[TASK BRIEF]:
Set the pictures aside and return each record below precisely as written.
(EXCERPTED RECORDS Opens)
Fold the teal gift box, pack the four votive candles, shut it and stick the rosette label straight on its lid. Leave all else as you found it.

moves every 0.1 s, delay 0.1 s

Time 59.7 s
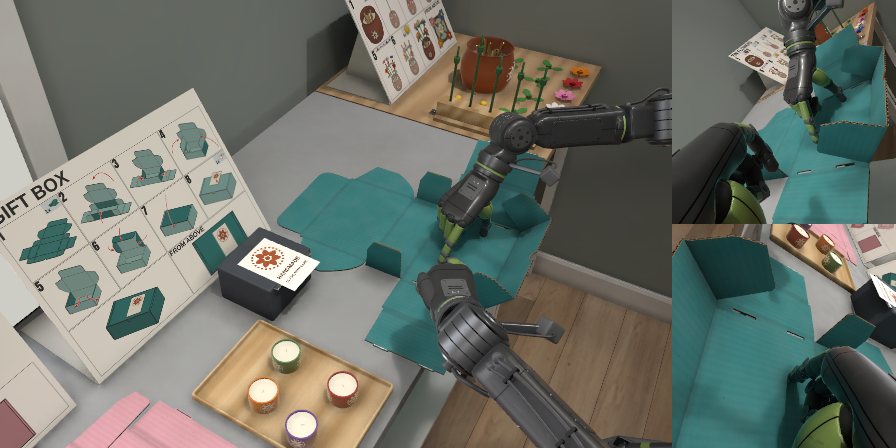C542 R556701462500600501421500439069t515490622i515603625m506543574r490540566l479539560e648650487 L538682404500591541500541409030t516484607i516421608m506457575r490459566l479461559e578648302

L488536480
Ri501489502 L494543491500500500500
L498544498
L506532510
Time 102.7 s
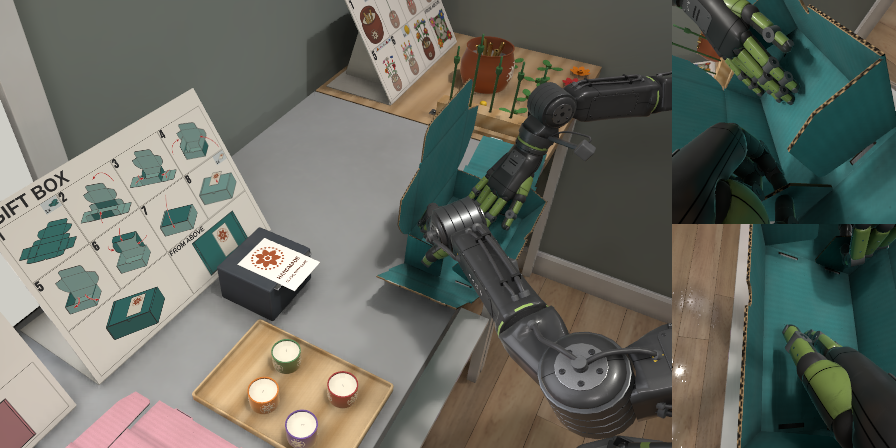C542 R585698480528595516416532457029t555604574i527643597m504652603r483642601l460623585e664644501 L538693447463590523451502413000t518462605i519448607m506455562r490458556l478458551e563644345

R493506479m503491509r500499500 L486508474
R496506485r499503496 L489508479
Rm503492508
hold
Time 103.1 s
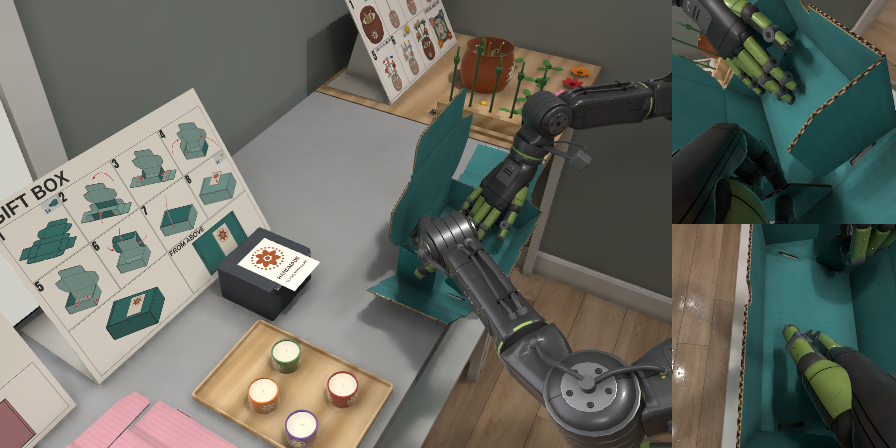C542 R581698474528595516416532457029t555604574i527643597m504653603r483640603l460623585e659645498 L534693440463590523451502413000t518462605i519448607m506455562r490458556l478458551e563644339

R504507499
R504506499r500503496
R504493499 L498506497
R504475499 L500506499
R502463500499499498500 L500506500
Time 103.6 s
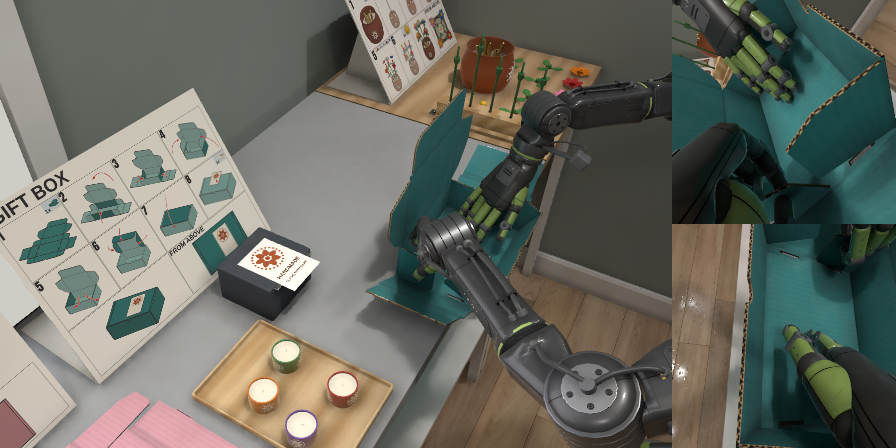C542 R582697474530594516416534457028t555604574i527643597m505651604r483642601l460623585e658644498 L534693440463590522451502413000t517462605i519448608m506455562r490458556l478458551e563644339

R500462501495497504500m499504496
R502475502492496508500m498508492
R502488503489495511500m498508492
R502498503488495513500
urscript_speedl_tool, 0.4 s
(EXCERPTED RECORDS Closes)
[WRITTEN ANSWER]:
Fold the teal gift box, pack the four votive candles, shut it and stick the rosette label straight on its lid. Leave all else as you found it.

moves every 0.1 s, delay 0.1 s

Time 59.7 s
C542 R556701462500600501421500439069t515490622i515603625m506543574r490540566l479539560e648650487 L538682404500591541500541409030t516484607i516421608m506457575r490459566l479461559e578648302

L488536480
Ri501489502 L494543491500500500500
L498544498
L506532510
Time 102.7 s
C542 R585698480528595516416532457029t555604574i527643597m504652603r483642601l460623585e664644501 L538693447463590523451502413000t518462605i519448607m506455562r490458556l478458551e563644345

R493506479m503491509r500499500 L486508474
R496506485r499503496 L489508479
Rm503492508
hold
Time 103.1 s
C542 R581698474528595516416532457029t555604574i527643597m504653603r483640603l460623585e659645498 L534693440463590523451502413000t518462605i519448607m506455562r490458556l478458551e563644339

R504507499
R504506499r500503496
R504493499 L498506497
R504475499 L500506499
R502463500499499498500 L500506500
Time 103.6 s
C542 R582697474530594516416534457028t555604574i527643597m505651604r483642601l460623585e658644498 L534693440463590522451502413000t517462605i519448608m506455562r490458556l478458551e563644339

R500462501495497504500m499504496
R502475502492496508500m498508492
R502488503489495511500m498508492
R502498503488495513500
urscript_speedl_tool, 0.4 s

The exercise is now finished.